Gawat janin selama persalinan menunjukkan hipoksia (kurang oksigen) pada janin. Tanpa
oksigen yang adekuat, denyut jantung janin kehilangan variabilitas dasarnya dan
menunjukkan deselerasi (perlambatan) lanjut pada kontraksi uterus. Bila hipoksia menetap,
glikolisis (pemecahan glukosa) anaerob menghasilkan asam laktat dengan pH janin yang
menurun.4
Sebagian besar diagnosis gawat janin didasarkan pada pola frekuensi denyut jantung.
Penilaian janin ini adalah penilaian klinis yang sarna sekali subyektif dan pastilah memiliki
kelemahan dan harus diakui demikian. Salah satu penjelasannya adalah bahwa pola-pola ini
lebih merupakan cerminan fisiologi daripada patologi janin. Pengendalian frekuensi denyut
jantung secara fisiologis terdiri atas beragam mekanisme yang saling berkaitan dan
bergantung pada aliran darah serta oksigenasi. Selain itu, aktivitas mekanisme-mekanisme
pengendali ini dipengaruhi keadaan oksigenasi janin sebelumnya, seperti tampak pada
insufisiensi plasenta kronik, sebagai contoh. Yang juga penting, jika janin menekan tali
pusat, tempat aliran darah terus menerus mengalami gangguan. Selain itu, persalinan normal
adalah proses yang menyebabkan janin mengalami asidemia yang semakin meningkat.
Dengan demikian, persalinan normal adalah suatu proses saat janin mengalami serangan
hipoksia berulang yang menyebabkan asidemia yang tidak terelakkan. Dengan kata lain, dan
dengan beranggapan bahwa "asfiksia" dapat didefinisikan sebagai hipoksia yang
menyebabkan asidemia, persalinan normal adalah suatu proses yang menyebabkan janin
mengalami asfiksia.2
ETIOPATOFISIOLOGI
Ada beberapa kemungkinan penyebab gawat janin, namun biasanya gawat janin
terjadi karena beberapa mekanisme yang berkesinambungan. Penurunan aliran darah plasenta
akibat kontraksi dapat menyebabkan kompresi terhadap tali pusat sehingga pada wanita yang
mengalami persalinan lama hal ini dapat menyebabkan kegawatan pada bayi melalui
mekanisme di atas. Kegawatan akut dapat terjadi akibat abrupsio plasenta, prolaps tali pusat
(terutama dengan presentasi bokong), keadaan hipertonik uterine dan penggunaan oksitosin.
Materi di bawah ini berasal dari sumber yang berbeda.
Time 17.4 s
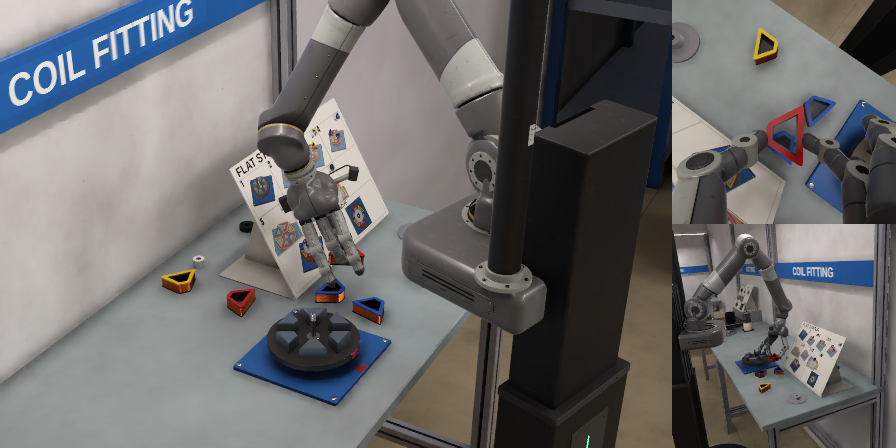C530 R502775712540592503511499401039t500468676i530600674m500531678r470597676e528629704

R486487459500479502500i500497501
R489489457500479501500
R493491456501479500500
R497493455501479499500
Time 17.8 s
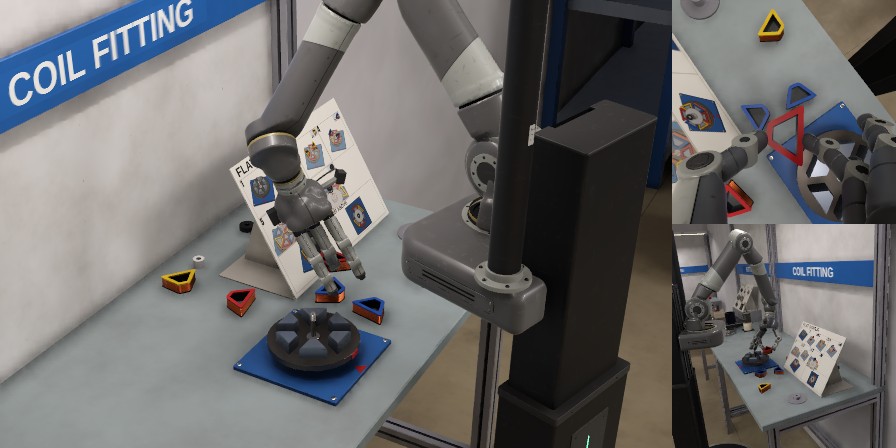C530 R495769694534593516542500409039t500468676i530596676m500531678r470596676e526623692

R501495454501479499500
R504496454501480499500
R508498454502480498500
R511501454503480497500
Hipotensi dapat terjadi akibat anestesi epidural atau posisi supine, dimana hal ini dapat
mengurangi aliran darah vena cava kembali ke jantung. Penurunan aliran darah pada
hipotensi dapat menyebabkan kegawatan pada janin.
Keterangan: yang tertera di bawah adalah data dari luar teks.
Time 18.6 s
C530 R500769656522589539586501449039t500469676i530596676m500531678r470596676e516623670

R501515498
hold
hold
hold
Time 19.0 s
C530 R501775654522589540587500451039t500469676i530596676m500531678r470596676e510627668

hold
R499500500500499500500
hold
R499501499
Hendaknya kita dapat menganalisa kondisi janin dan ibu untuk kemudian membuat
pemeriksan khusus dalam membuktikan kebenaran analisa tersebut. Kondisi klinik yang
berkaitan dengan hipoksia ialah :
1. Kelainan pasokan plasenta : solutio plasenta, plasenta previa, postterm, prolapsus tali
pusat, lilitan tali pusat, pertumbuhan janin terhambat, insufisiensi plasenta
2. Kelainan arus darah plasenta : hipotensi ibu, hipertensi, kontraksi hipertonik
3. Saturasi oksigen ibu berkurang: hipoventilasi, hipoksia, penyakit jantung
Bila pasokan oksigen dan nutrisi berkurang, maka janin akan mengalami retardasi organ
bahkan risiko asidosis dan kematian. Bermula dari upaya redistribusi aliran darah yang akan
ditujukan pada organ penting seperti otak dan jantung dengan mengorbankan visera (hepar
dan ginjal). Hal ini tampak dari volume cairan amnion yang berkurang (oligohidramnion).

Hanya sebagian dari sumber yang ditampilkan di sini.